Peru Weather, climate and geography

Weather & climate

Best time to visit

The weather in Peru varies according to area – the changes in altitude are so extreme that the climate goes from freezing snow in the mountains to boiling sun on the coast. Likewise, the coast covers such a large stretch of longitude that the temperature changes dramatically as you head further south.

On the coast winter lasts from June to September. The weather tends to be overcast and slightly damp at this time, but rarely very cold. It hardly ever rains in Lima nor most of the coast, except for Tumbes and Piura, which have tropical climates.

During June to September, the mountainous areas are often sunny during the day but cold at night. This is high tourist season and the best time to visit most regions. Rainy season in the Andes starts in September and peaks between January and March, and this is a dreadful and occasionally dangerous time to be hiking.

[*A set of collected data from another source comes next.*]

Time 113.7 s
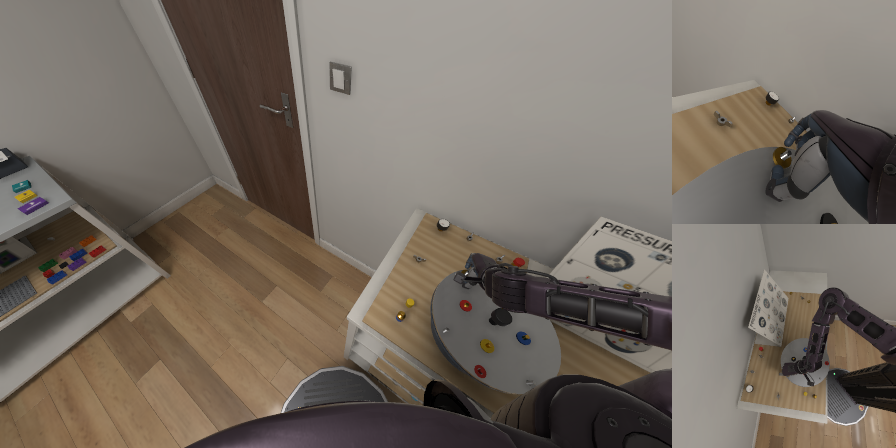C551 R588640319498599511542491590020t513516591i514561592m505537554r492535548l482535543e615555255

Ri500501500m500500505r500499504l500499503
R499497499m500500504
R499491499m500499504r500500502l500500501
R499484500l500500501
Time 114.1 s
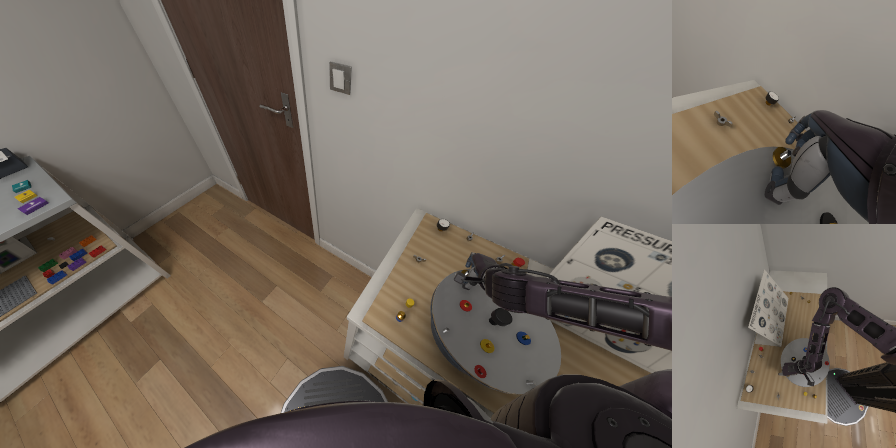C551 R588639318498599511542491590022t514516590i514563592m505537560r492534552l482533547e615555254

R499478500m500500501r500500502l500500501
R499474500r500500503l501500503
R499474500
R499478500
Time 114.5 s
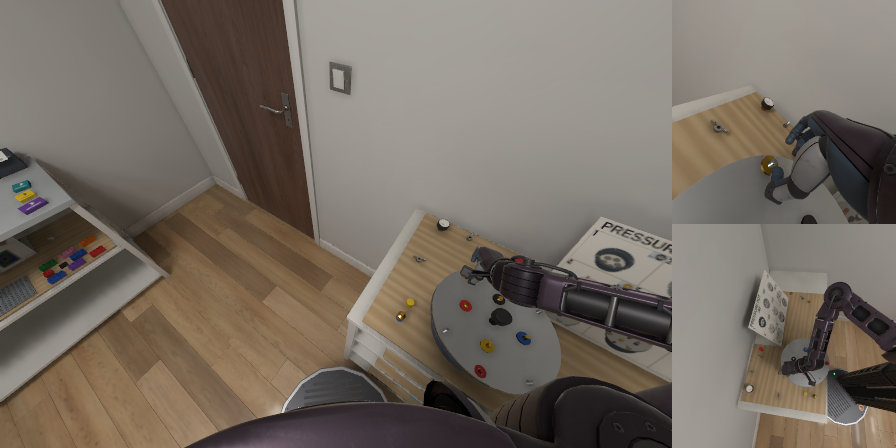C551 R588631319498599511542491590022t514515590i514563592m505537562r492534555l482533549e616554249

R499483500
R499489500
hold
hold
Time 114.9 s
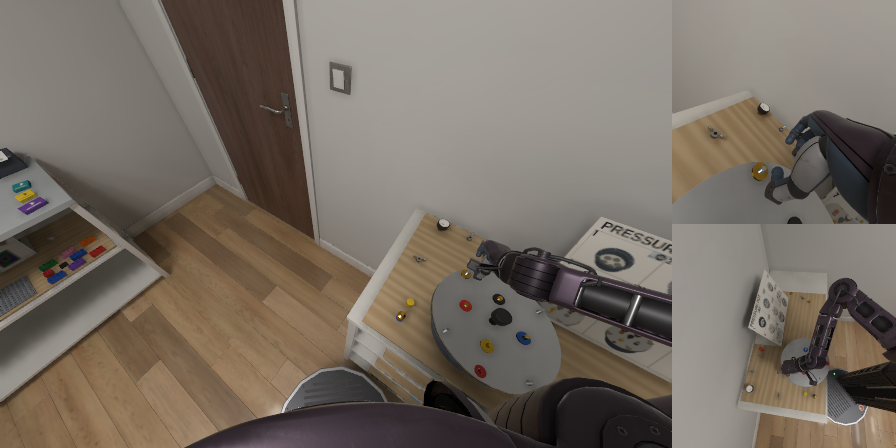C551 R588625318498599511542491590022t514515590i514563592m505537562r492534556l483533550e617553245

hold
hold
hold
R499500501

Heavy rains in the mountains and jungle last from December to April. It is rainy and hot for most of the year, but between March and September there are occasional cold surges which might require a jumper.

Required clothing

For travel in Peru, a variety of clothes are necessary. You will need very lightweight clothes for summer on the coast, and thermals, hats, gloves and ski jackets for winter up in the mountains. It can become freezing at night at altitude and remain hot and sticky through the nights in the jungle. Waterproof clothing is thoroughly recommended for the rainy season, because the heavens open very suddenly, and then it pours.

If you are travelling to the jungle you’ll need something protective and waterproof for your feet. For any mountain hiking you’ll need proper, supportive boots. If you’re spending time along the coast you’ll need sandals or flip-flops.

Geography

Peru is a large, mountainous country on the Pacific coast of South America that borders Ecuador and Colombia to the north, Brazil and Bolivia to the east, and Chile to the south. The Pacific Ocean lies to the west. There are three natural zones:

The Costa region, which contains Lima (the capital), is a narrow coastal plain consisting of large tracts of desert broken by fertile valleys. The cotton, sugar and rice plantations and most of the so-far exploited oil fields lie in this area, as does the majority of the population. The best roads run along the coast, having straight, flat paths ahead of them, and travel times are usually good.

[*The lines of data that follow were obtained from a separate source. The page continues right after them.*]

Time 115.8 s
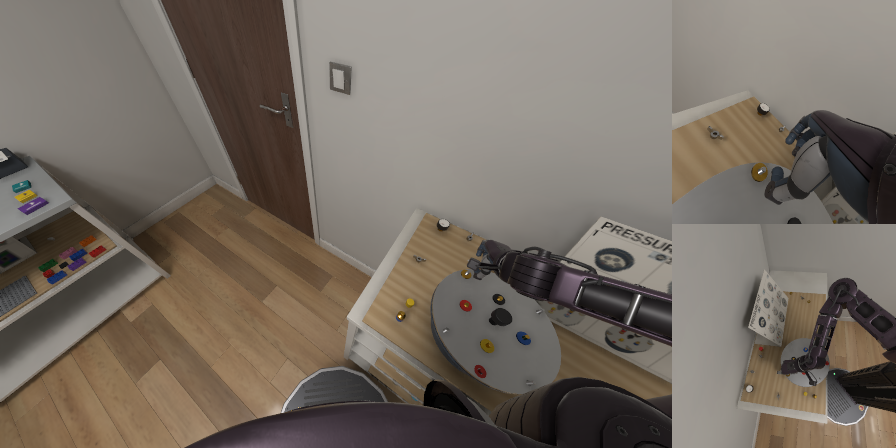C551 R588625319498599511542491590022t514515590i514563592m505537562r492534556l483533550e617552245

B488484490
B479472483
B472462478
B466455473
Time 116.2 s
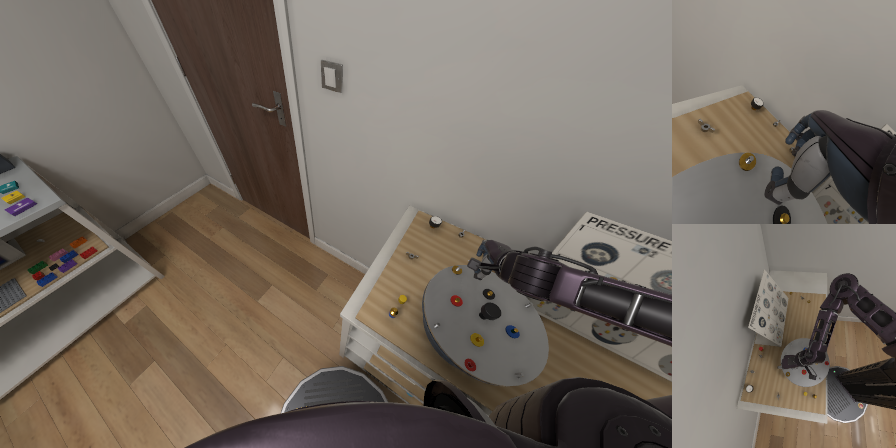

The highland Sierra contains the Andes, with peaks over 6,000m (20,000ft), most of the country's mineral resources (silver, zinc, lead, copper and gold) and the greater part of its livestock. Roads in this area wind up, down and around mountains, so travelling in this area is often time-consuming.

The Selva (jungle), an area of fertile, subtropical land, lies between the Andes and the borders with Brazil, Bolivia, Colombia and Ecuador. The Amazonian jungle has vast natural resources. The absence of land communications, however, left the area largely uncharted until full-scale oil exploration began in 1973. Even today roads barely penetrate the region. Some areas are best reached by small plane.